The orbit of the Moon - a thought experiment

We all know that the moon orbits around the earth. It does so on a plane that is nearly on the earth's equatorial plane (i.e., the imaginary plane that extends out from the Earth's equator.). It orbits the earth in a counter-clockwise direction (as viewed from the north pole) so we see it rise in the east and set in the west.

We see the moon's phases move from right-to-left (in the northern hemisphere) or left-to-right (in the southern hemisphere).

Moon phases as viewed from the Northern hemisphere

Moon phases as viewed from the Southern hemisphere
Source

(This makes me wonder what the phases look like from the earth's equator, but that's a discussion for another time.)

What would happen if the moon orbited the earth on the polar plane? That is, instead of orbiting on a plane equal to the earth's equator, the plane was rotated to coincide with the earth's north and south poles? Would we still have the normal changing moon phases (new, 1st quarter, full, last quarter) or would it always appear as a half moon? Would the phases appear to traverse the moon horizontally or would they appear in order from top-to-bottom? Would the moon rise in the north and set in the south?

A situation like this already exist on the planet Uranus. The axial tilt of Uranus is tilted 97 degrees from the celestial plane (in other words, the planet is "tipped over" so that one of its poles is pointing toward the sun at all times.) What would the phases of any of Uranus' 27 moons look like from a Uraniun's point of view?

originally posted by: Shadoefax

(This makes me wonder what the phases look like from the earth's equator, but that's a discussion for another time.)

There are many other factors that can affect how the Moon looks --- such as the 23 degree tilt of the Earth, what latitude you are viewing from, what is the time of the year (which is associated back to the tilt), the tilt of the moon's ecliptic plane (the moon does not orbit the earth exactly around Earth's equator), etc.

All of these factors need to be considered together when figuring out what the Moon phase would look like -- i.e., like a " Ϲ " or a " Ͻ " or a " ᴗ " or a " ᴖ ".

But if we ignore the variables, an consider a non-tilted Earth with a Moon that orbits directly above the Earth's equator, then when viewing the Moon from the equator, it would look to be tilted on its side compared to the two examples you showed above.

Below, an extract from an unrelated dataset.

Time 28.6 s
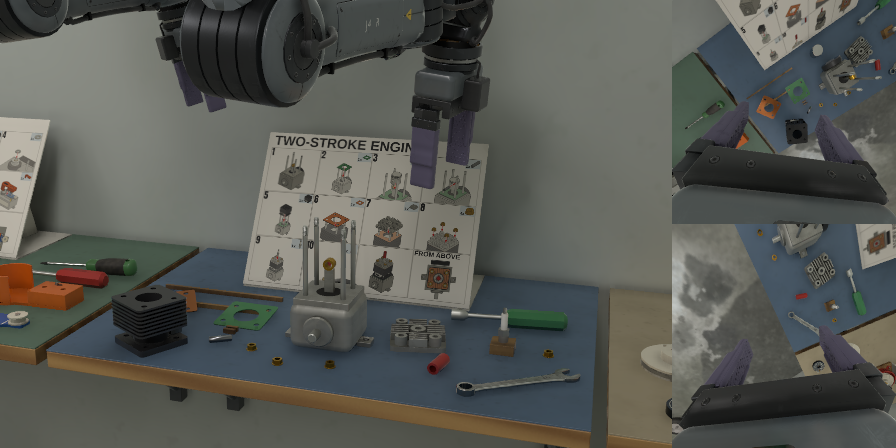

The orbit of the moon is more than the tilt of the earth, so that is why it seems more north sometimes and more south others. It is the rotation of the earth that we actually notice most as to moon setting and setting. The earth turns into the moon just like it turns into the sun.

a reply to: Shadoefax

Since the moon stabilizes the earth's axis that rotation would either tip our axis over almost onto it's side and maybe all the way onto it's side so that our depending how the moon orbited - most likely still toward the sun and then back around the earth in which case our axis could likely be tipped so that either the north pole or the south pole would point toward the direction the earth was orbiting around the solar system and the opposite pole would face the way the earth had just come, the north star would not serve as a point of reference anymore and in fact from a terrestrial point of view there would no longer be any fixed objects in the sky as all stars would then move, of course the north star would still be there but it would transit across our sky from east to west (or if we also thrown in a magnetic reversal for fun from west to east).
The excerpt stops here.